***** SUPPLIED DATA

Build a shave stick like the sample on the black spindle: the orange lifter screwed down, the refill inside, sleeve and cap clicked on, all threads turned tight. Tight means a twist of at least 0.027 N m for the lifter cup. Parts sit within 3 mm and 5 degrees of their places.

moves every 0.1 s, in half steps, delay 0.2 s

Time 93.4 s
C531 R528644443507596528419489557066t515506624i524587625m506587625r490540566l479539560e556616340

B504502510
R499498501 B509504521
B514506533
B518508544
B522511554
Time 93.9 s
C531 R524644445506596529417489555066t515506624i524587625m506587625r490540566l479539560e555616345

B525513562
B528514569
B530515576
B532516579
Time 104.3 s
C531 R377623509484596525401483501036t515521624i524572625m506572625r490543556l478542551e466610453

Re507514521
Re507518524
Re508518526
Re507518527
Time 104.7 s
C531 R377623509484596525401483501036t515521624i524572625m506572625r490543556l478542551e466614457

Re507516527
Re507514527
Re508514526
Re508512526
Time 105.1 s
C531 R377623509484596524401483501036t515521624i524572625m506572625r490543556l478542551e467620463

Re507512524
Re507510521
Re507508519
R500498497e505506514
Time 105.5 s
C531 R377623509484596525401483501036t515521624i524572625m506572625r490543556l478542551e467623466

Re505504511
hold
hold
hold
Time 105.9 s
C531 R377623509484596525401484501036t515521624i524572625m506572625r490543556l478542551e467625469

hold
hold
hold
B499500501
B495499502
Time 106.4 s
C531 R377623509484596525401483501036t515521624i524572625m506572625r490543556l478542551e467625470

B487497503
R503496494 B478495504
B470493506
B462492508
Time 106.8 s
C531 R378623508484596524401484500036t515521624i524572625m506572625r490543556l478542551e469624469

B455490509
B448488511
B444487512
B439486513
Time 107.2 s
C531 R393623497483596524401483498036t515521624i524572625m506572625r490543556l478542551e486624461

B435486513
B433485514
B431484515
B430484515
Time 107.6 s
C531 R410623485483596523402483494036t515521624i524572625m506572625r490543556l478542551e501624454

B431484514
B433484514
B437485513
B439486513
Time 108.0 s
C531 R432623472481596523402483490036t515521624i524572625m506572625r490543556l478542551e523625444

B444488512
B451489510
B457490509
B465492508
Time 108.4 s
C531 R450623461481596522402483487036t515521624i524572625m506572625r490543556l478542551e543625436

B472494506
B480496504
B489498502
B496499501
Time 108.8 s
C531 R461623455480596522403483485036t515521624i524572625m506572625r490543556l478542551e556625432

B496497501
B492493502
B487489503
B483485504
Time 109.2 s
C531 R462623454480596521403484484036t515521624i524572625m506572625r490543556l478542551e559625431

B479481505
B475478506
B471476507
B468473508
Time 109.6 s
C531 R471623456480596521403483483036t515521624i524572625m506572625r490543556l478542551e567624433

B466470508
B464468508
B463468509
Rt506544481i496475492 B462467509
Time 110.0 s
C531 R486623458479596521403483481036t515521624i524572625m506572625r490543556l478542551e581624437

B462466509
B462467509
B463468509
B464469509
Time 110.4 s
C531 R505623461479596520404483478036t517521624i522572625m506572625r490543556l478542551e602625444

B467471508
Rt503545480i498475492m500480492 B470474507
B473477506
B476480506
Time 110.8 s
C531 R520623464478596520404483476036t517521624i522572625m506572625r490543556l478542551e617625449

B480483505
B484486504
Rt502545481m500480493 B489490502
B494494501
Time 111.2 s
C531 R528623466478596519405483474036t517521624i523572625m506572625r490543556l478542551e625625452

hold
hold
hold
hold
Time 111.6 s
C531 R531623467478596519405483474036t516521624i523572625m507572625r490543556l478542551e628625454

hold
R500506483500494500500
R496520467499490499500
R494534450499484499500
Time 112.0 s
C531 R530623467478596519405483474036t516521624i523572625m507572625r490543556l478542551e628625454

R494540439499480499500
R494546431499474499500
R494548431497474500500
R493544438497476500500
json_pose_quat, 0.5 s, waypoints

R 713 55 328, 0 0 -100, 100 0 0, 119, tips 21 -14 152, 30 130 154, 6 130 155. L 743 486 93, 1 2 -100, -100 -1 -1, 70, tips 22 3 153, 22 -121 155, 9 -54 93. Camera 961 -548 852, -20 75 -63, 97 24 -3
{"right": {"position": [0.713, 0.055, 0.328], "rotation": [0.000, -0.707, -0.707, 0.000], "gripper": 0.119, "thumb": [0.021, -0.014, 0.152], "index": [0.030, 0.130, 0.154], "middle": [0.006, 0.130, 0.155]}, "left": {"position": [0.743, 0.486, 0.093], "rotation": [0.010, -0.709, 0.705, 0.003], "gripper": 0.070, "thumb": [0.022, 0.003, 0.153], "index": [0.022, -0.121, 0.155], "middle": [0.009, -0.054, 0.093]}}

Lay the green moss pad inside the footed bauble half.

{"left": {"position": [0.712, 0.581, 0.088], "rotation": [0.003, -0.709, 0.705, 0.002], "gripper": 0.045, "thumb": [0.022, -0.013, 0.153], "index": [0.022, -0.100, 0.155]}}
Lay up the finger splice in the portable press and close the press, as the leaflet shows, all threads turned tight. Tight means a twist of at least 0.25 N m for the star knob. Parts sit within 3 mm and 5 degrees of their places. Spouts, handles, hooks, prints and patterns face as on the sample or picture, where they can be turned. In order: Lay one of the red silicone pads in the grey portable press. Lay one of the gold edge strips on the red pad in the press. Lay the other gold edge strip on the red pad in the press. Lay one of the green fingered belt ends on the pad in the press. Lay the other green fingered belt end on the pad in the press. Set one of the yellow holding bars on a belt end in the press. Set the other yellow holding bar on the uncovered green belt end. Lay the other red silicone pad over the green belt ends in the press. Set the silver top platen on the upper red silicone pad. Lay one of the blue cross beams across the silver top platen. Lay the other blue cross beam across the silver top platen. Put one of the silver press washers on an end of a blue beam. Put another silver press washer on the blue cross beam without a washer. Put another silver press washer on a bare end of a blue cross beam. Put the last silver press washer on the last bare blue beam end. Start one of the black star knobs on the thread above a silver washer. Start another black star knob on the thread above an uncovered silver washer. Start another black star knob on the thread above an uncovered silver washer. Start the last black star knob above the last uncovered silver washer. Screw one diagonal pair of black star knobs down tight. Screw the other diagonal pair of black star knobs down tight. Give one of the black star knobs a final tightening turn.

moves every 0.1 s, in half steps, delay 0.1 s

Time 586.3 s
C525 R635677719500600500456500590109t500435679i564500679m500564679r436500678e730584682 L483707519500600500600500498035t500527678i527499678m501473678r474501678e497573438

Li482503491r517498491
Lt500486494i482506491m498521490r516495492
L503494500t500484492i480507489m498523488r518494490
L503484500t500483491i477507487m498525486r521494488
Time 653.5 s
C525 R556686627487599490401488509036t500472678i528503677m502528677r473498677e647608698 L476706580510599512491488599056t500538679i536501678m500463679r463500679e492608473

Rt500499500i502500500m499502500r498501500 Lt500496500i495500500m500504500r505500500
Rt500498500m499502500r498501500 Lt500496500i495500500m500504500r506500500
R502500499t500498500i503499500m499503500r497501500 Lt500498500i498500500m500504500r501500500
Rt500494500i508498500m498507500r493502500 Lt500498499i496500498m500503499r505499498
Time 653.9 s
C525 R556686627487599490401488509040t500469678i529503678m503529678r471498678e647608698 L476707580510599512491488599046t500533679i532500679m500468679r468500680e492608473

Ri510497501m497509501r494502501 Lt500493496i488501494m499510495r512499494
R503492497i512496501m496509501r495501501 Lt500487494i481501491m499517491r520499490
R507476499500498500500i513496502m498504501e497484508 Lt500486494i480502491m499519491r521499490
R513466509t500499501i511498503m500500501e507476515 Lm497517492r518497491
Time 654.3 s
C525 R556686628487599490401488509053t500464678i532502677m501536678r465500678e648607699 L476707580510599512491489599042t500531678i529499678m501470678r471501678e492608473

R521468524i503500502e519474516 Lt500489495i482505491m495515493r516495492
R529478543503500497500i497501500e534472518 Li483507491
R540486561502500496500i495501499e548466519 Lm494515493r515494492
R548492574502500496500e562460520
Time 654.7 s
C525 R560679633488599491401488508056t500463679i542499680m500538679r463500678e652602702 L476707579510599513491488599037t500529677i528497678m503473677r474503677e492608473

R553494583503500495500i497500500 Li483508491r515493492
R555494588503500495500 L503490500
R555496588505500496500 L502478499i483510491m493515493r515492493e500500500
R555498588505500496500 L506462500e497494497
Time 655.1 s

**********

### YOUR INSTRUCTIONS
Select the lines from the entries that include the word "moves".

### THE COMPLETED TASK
moves every 0.1 s, in half steps, delay 0.2 s
moves every 0.1 s, in half steps, delay 0.1 s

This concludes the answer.